By Chen Dujuan Source:Global Times Published: 2013-9-2 23:13:01

Zhengzhou, capital city of Central China's Henan Province, announced Monday it will tighten its home purchase restrictions in a bid to further curb investment, although more cities across the country are loosening their property policies.

Starting Sunday, single people aged below 20 cannot buy homes in Zhengzhou, and local households without Zhengzhou hukou, or household registration permit, need proof of residence for more than three years and must have paid social security or income tax for more than one year to be able to buy a home in the city, the local housing management bureau said in a press briefing on Monday.

Calls to the bureau on the new policy went unanswered by press time.

Zhengzhou adopted the policy to stabilize the property market as the city's housing prices are under great inflation pressure, Liu Yuan, senior research manager at Centaline Property agency in Shanghai, told the Global Times Monday.

The city's housing prices rose 20 percent in the first half of the year, Liu said. The average new home price in Zhengzhou was 8,422 yuan ($1,376) per square meter in August, its housing bureau said.

However, Zhengzhou's policy tightening is against the market trend, as the new Chinese leadership now puts more stress on market-oriented measures rather than administrative means to rein in the country's real estate market, Hui Jianqiang, research director with real estate information provider Beijing Zhongfangyanxie Technology Service, told the Global Times Monday.

Some local governments such as Wenzhou in East China's Zhejiang Province and Wuhu in East China's Anhui Province have either loosened property purchase restrictions or offered subsidies to home buyers recently, indicating policy relaxation.

"The central government is expected to adopt long-term policies for the property market, such as land system reform, property tax and low-income housing," Hui said.

Partly affected by loosening policies, new home prices continued to rise in August, increasing for the 15th month in a row since June 2012, Beijing-based real estate research institute China Index Academy said Monday.

The average new home price in 100 cities tracked by the institute reached 10,442 yuan per square meter in August, up 0.92 percent from July and 8.61 percent from one year earlier, the institute said in a report.

Meanwhile, 71 of the 100 cities saw their new residential building prices increase in August month-on-month, 10 more than in July.

Without further curbs, the property market will boom in September and October, Hui noted.

China started to impose home purchase limits since 2010, which, however, failed to rein in the housing price surge.

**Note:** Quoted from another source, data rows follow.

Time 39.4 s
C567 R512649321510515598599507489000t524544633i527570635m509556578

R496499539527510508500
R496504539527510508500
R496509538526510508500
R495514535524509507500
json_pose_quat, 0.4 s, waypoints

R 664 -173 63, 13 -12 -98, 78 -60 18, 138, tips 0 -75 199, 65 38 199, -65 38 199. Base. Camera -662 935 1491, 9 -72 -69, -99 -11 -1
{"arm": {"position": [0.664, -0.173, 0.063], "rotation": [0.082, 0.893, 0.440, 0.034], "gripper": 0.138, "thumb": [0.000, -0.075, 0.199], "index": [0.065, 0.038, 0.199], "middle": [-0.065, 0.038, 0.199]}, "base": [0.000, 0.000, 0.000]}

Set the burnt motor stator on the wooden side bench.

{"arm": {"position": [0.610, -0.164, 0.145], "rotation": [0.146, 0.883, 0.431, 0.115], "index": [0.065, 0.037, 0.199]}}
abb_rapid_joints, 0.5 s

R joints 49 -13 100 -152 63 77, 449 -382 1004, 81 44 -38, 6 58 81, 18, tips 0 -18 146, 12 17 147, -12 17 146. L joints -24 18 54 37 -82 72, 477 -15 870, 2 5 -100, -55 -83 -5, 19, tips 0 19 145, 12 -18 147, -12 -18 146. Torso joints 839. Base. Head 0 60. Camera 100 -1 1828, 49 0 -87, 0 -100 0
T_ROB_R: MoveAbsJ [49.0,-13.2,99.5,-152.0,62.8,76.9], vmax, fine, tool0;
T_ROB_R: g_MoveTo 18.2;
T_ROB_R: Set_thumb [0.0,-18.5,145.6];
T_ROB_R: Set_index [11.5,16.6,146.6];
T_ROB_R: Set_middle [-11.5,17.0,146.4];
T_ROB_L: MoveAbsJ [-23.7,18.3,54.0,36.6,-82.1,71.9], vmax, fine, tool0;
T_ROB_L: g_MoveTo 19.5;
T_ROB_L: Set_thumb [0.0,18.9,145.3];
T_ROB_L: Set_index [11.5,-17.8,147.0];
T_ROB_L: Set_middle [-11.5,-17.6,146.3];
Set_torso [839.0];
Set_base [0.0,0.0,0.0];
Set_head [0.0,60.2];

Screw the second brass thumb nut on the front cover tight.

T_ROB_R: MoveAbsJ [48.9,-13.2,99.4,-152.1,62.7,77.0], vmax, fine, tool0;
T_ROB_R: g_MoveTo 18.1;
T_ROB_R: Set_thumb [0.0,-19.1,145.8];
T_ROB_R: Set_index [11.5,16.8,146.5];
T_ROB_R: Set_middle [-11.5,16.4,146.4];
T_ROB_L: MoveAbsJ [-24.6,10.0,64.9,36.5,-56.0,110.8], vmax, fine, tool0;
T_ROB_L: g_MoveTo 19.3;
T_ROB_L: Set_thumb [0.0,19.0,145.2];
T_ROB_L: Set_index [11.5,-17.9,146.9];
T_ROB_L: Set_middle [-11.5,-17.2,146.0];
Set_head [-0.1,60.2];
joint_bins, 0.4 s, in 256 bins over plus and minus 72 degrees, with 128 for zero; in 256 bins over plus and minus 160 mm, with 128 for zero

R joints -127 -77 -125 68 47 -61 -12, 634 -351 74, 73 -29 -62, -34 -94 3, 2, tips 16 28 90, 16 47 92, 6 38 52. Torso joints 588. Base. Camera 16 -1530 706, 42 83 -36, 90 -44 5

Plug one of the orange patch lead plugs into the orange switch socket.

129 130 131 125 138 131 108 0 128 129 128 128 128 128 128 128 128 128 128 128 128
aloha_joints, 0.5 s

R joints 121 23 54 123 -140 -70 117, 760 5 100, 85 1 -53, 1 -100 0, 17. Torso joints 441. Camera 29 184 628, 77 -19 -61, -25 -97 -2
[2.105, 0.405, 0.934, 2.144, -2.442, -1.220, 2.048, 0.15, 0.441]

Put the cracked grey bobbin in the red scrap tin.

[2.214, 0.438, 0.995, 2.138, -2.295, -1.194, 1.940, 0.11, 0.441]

Both the nationwide home purchase restrictions and Zhengzhou's new policy place limitations on the rights of only a group of people, which lack legal basis and symbolize administrative impropriety,  Zhang Qianlin, a property lawyer with Debund Law Offices, told the Global Times Monday.

But China is unlikely to stop  the home purchase limits, as exit of the policy will lead to a surge in housing prices, which is against the country's target to maintain stable and sound development of the real estate market, Centaline's Liu said.